Political imperatives over good intentions
Dr. Majoro and his colleagues may be eager to eschew the mistakes of the past administration, but political realities will weigh heavily on their generally good intentions and the drive to tackle corruption.
First, this coalition government has too many people queuing up for the disbursement of ‘patronage’ of one form or other. There is a frightening legion of young people with college qualifications looking to the government for decent jobs. Some have been hoping and waiting for close to a decade to find meaningful employment in the civil service — Lesotho’s biggest employer. They are hungry and their patience has run out.
Yet, as qualified as they are, their large numbers relative to job opportunities make it all more difficult to rely on merit alone for recruitment into the public service. Employment into the public service will most likely continue to proceed on some particularistic criteria (e.g. family, political or some other connections) as has always been the case in Lesotho.
This will inevitably complicate government’s efforts to fight the scourge of nepotism and favouritism that defined the previous government of Prime Minister Pakalitha Mosisili (see here for the shocking details on nepotism in Lesotho. Further examples, here and here).
The unemployment crisis is forcing many graduates into the business sector. Yet, economic stagnation and the fading business opportunities mean that many of those trying their luck in the private sector increasingly rely on doing business with the government through the tendering process. Many will not qualify for tenders if procurement regulations are tightened or those in place are strictly enforced as envisaged.
When coupled with the rapidly increasing cost of living, the stagnant salaries in the public service provide strong incentives for public officials to continue tendering for government contracts — a practice that the new Finance Minister condemned in the budget speech. It will difficult to get most civil servants, including chief accounting officers, to support whatever measures are put in place to address these tender irregularities and other practices that compromise the integrity of Lesotho’s procurement system.
All coalition partners — particularly the newly formed Alliance of Democrats (AD) whose leader and the new Deputy Prime Minister has a prime ministerial ambition — are eager to strengthen their base and compete effectively in the next general election.

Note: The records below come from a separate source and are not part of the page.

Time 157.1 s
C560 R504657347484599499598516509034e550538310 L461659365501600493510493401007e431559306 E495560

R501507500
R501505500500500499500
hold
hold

Where the link between a political party and society is weak, as is currently the case with the AD, political patronage and corruption become vital elements of party building strategy.

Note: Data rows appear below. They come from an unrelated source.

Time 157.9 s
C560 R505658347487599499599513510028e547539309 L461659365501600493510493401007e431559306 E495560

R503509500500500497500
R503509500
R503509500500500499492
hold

Members of parliament are likely to continue being under pressure to fulfil social expectations to cater for the personal needs of their constituents. One only needs to spend a few minutes in rural communities and, recently, on popular social media platforms, to understand the expansive role that Basotho assign their representatives. There is a perception among the Basotho that an MP must intervene personally, and using his/her own funds, in the personal problems of the constituents. This creates, in the context of high levels of poverty and increasingly competitive elections, a strong incentive for MPs to get involved in all manner of illicit dealings.
Conclusion
Unfortunately, ‘political will’ is not enough to tackle corruption where it is endemic, performs the basic function of maintaining political stability and is key to winning an election. The new government’s efforts to tackle systemic corruption will be severely hamstrung by current economic and political conditions. In the coming years and months, we should brace ourselves for two things: first, more rhetoric but less action about government’s commitment to anti-corruption, and, second: allegations of nepotism, fraud and kickbacks.